3. The method for predicting the risk of death in critically ill subacute patients based on the PACE-Net model as described in claim 2, characterized in that, The time decay interpolation strategy based on physiological principles includes: using a time position-aware coding method that considers absolute time position and sampling interval to identify key time windows, and using a Kalman filter to integrate physiological prior knowledge and temporal continuity to reconstruct missing values.
4. The method for predicting the risk of death in critically ill subacute patients based on the PACE-Net model as described in claim 1, characterized in that, The location embedding in branch B employs a masked multi-head attention mechanism to model the directionality of disease progression.

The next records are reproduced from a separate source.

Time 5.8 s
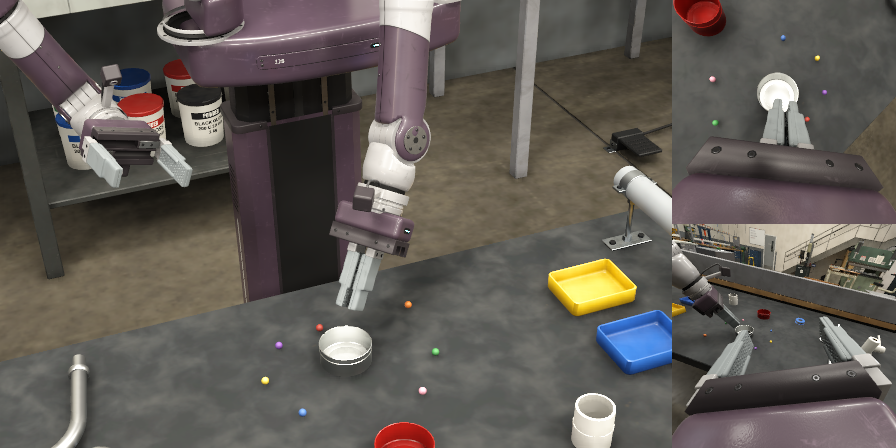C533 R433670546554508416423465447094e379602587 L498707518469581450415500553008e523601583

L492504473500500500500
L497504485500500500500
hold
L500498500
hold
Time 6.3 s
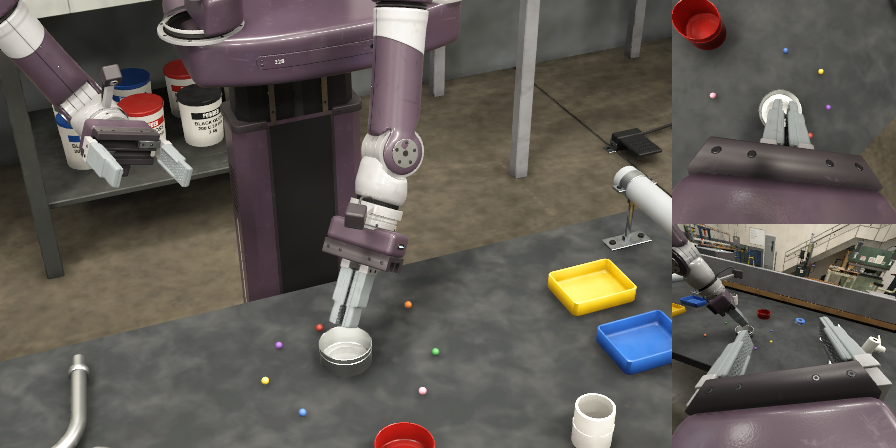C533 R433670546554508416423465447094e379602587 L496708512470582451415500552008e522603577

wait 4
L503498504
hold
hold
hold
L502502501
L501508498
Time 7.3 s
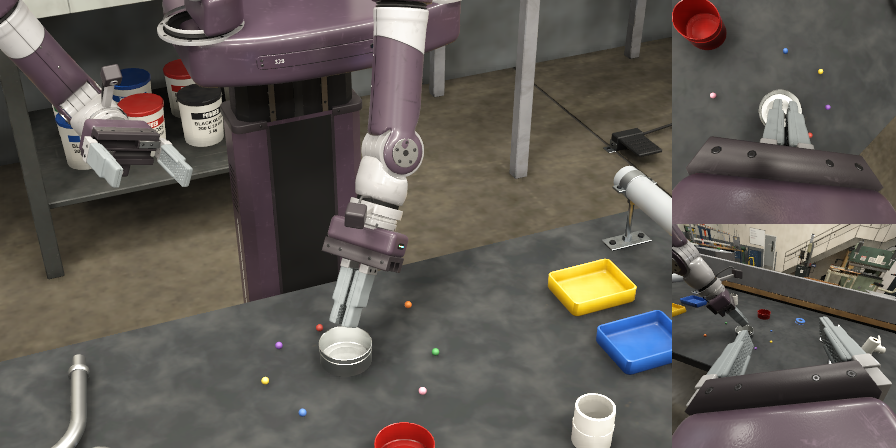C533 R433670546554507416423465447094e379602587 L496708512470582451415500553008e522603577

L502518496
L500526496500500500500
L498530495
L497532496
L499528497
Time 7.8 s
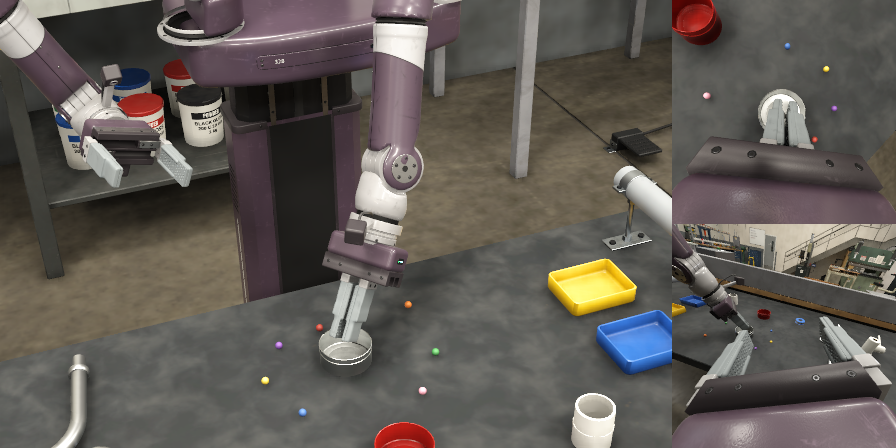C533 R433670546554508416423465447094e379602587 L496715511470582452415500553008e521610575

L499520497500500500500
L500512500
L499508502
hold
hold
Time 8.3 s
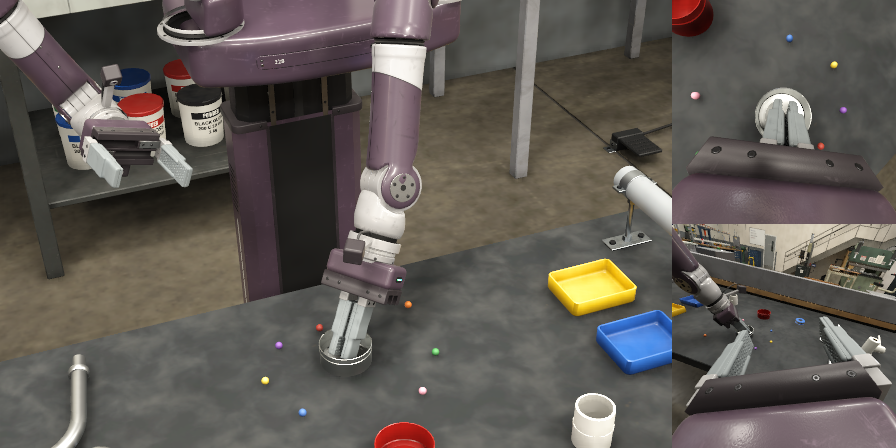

5. The method for predicting the risk of death in critically ill subacute patients based on the PACE-Net model as described in claim 1, characterized in that, The method further includes: using SHAP analysis to perform interpretability analysis on the prediction results of the PACE-Net model, and quantifying the marginal contribution of each clinical feature to the prediction of mortality risk; wherein, the features affecting mortality risk include respiratory rate, heart rate, non-invasive systolic blood pressure, blood oxygen saturation, non-invasive diastolic blood pressure and non-invasive mean arterial pressure.
6. The method for predicting the risk of death in critically ill subacute patients based on the PACE-Net model as described in claim 1, characterized in that, The PACE-Net model is trained and validated based on a multi-center database, which includes the internationally public databases MIMIC-III, MIMIC-IV, eICU, and at least one private hospital dataset.
7. A system for predicting the risk of death in critically ill subacute patients based on the PACE-Net model, characterized in that, The system includes: processor; Memory used to store processor-executable instructions; The processor is configured to implement, when executing the executable instructions, the system for predicting the risk of death in critically ill subacute patients based on the PACE-Net model as described in any one of claims 1 to 6.